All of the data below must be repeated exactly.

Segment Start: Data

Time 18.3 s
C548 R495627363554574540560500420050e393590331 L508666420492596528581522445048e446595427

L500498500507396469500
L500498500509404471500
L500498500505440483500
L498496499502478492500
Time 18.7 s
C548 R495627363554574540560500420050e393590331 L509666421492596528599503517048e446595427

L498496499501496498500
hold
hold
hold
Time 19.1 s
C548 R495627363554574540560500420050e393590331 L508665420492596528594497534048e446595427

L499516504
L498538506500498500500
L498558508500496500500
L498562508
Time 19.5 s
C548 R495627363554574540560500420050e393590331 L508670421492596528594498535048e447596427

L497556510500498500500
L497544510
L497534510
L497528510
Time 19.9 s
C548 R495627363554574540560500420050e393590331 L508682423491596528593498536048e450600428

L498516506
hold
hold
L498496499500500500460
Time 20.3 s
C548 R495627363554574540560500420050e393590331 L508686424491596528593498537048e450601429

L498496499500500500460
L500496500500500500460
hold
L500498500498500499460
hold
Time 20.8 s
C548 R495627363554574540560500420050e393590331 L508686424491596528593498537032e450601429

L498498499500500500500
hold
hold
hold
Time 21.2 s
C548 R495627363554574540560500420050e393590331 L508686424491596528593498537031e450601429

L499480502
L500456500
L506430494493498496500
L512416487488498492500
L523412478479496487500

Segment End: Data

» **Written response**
Time 18.3 s
C548 R495627363554574540560500420050e393590331 L508666420492596528581522445048e446595427

L500498500507396469500
L500498500509404471500
L500498500505440483500
L498496499502478492500
Time 18.7 s
C548 R495627363554574540560500420050e393590331 L509666421492596528599503517048e446595427

L498496499501496498500
hold
hold
hold
Time 19.1 s
C548 R495627363554574540560500420050e393590331 L508665420492596528594497534048e446595427

L499516504
L498538506500498500500
L498558508500496500500
L498562508
Time 19.5 s
C548 R495627363554574540560500420050e393590331 L508670421492596528594498535048e447596427

L497556510500498500500
L497544510
L497534510
L497528510
Time 19.9 s
C548 R495627363554574540560500420050e393590331 L508682423491596528593498536048e450600428

L498516506
hold
hold
L498496499500500500460
Time 20.3 s
C548 R495627363554574540560500420050e393590331 L508686424491596528593498537048e450601429

L498496499500500500460
L500496500500500500460
hold
L500498500498500499460
hold
Time 20.8 s
C548 R495627363554574540560500420050e393590331 L508686424491596528593498537032e450601429

L498498499500500500500
hold
hold
hold
Time 21.2 s
C548 R495627363554574540560500420050e393590331 L508686424491596528593498537031e450601429

L499480502
L500456500
L506430494493498496500
L512416487488498492500
L523412478479496487500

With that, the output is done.